For Beginners: After training, this method is used to make predictions on new data. By default, it predicts the median value (the middle of the distribution), which is often a good central estimate. If you need a different percentile, you can use the PredictQuantileAsync method instead.
PredictQuantileAsync(Matrix<T>, double)
Asynchronously predicts a specific quantile of the target variable for the given input data.
public Task<Vector<T>> PredictQuantileAsync(Matrix<T> input, double quantile)
Parameters
inputMatrix<T>The input features matrix where each row is an example and each column is a feature.
quantiledoubleThe quantile to predict, a value between 0 and 1.
Returns
- Task<Vector<T>>
A task that represents the asynchronous prediction operation, containing a vector of predicted quantile values.
Remarks
This method predicts the specified quantile of the conditional distribution for each input example.
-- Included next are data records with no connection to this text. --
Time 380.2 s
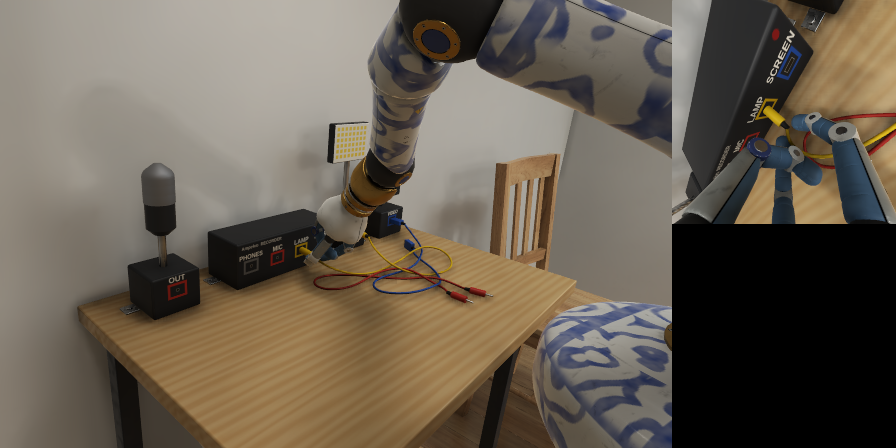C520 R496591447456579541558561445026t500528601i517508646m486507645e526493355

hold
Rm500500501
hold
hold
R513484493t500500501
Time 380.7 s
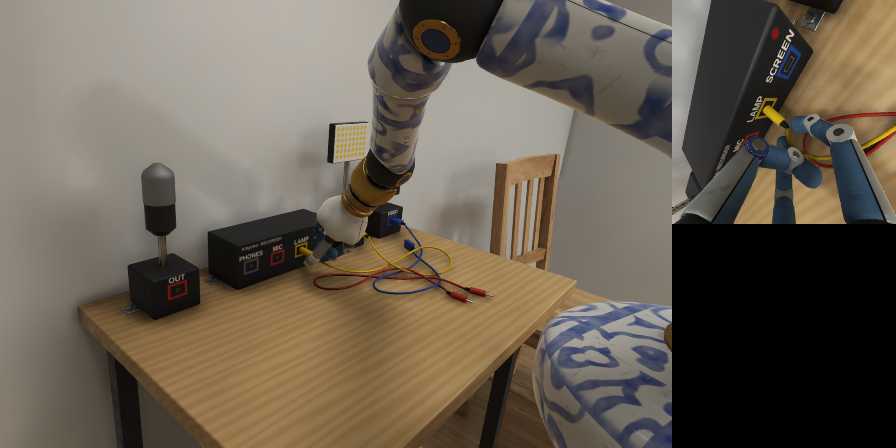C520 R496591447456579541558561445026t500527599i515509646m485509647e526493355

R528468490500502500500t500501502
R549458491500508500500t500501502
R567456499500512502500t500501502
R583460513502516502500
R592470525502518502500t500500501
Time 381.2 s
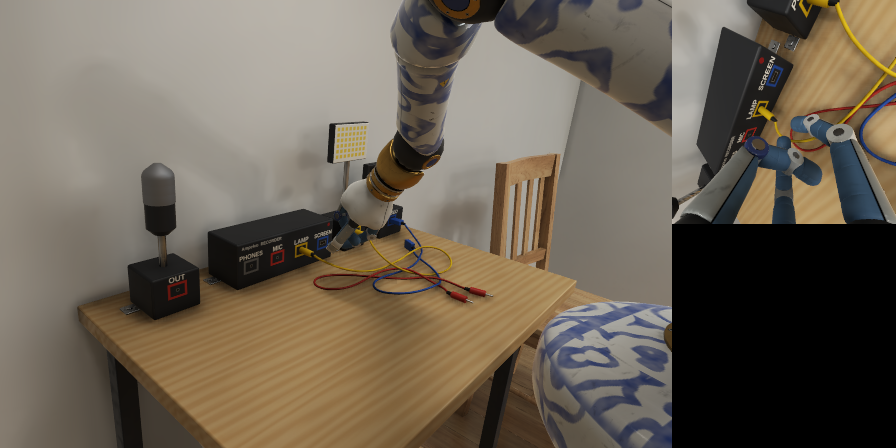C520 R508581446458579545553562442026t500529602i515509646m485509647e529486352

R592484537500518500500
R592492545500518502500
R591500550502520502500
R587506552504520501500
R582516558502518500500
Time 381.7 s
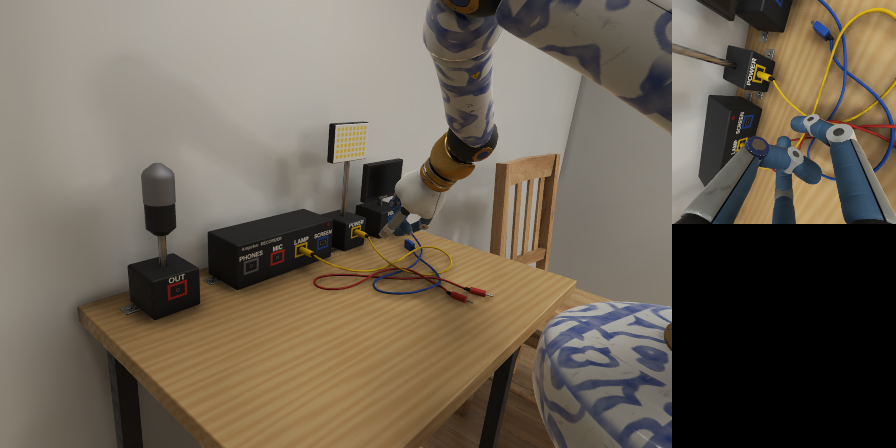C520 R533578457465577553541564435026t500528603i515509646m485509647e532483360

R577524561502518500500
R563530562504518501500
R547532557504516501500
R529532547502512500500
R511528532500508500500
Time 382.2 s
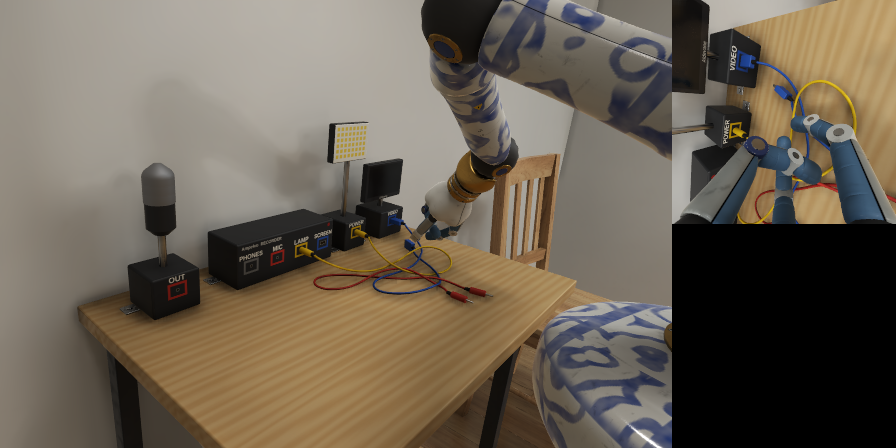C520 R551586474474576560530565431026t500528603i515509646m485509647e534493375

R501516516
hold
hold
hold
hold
The steps are: 1. Validate that the quantile is between 0 and 1 2. Apply regularization to the input matrix 3. Get predictions from all trees in parallel 4. For each input example: a. Sort the predictions from all trees b. Select the value at the position corresponding to the specified quantile 5. Apply regularization to the quantile predictions
For Beginners: This method predicts a specific percentile of the possible outcomes for each example in your input data. For instance, if you specify quantile=0.5, it predicts the median (middle value); if you specify quantile=0.9, it predicts the value below which 90% of the outcomes would fall. This is useful for understanding the range of possible outcomes and the uncertainty in your predictions.
Exceptions
- ArgumentException
Thrown when the quantile is not between 0 and 1.
Serialize()
Serializes the model to a byte array.
public override byte[] Serialize()
Returns
- byte[]
A byte array containing the serialized model data.
Remarks
This method serializes the model's parameters, including options, feature importances, and all trees in the forest.
For Beginners: Serialization converts the model's internal state into a format that can be saved to disk or transmitted over a network. This allows you to save a trained model and load it later without having to retrain it. Think of it like saving your progress in a video game.
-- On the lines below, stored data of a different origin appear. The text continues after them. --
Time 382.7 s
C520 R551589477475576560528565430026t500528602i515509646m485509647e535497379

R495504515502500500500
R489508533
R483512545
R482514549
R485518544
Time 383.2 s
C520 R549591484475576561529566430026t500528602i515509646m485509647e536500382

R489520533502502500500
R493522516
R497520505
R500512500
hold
TrainAsync(Matrix<T>, Vector<T>)
Asynchronously trains the Quantile Regression Forests model on the provided data.
public override Task TrainAsync(Matrix<T> x, Vector<T> y)
Parameters
xMatrix<T>The input features matrix where each row is a training example and each column is a feature.
yVector<T>The target values vector corresponding to each training example.
Returns
- Task
A task that represents the asynchronous training operation.
Remarks
This method builds multiple decision trees in parallel, each trained on a bootstrap sample of the training data. The steps are: 1. Clear any existing trees 2. For each tree: a. Create a new decision tree with the specified options b. Generate a bootstrap sample of the training data c. Train the tree on the bootstrap sample 3. Calculate feature importances by averaging across all trees
For Beginners: Training is the process where the model learns from your data. The algorithm builds multiple decision trees, each on a slightly different version of your data (created by random sampling with replacement). Each tree learns to predict the target variable based on the features. By building many trees and combining their predictions, the model can capture complex relationships and provide estimates of different quantiles (percentiles) of the target variable.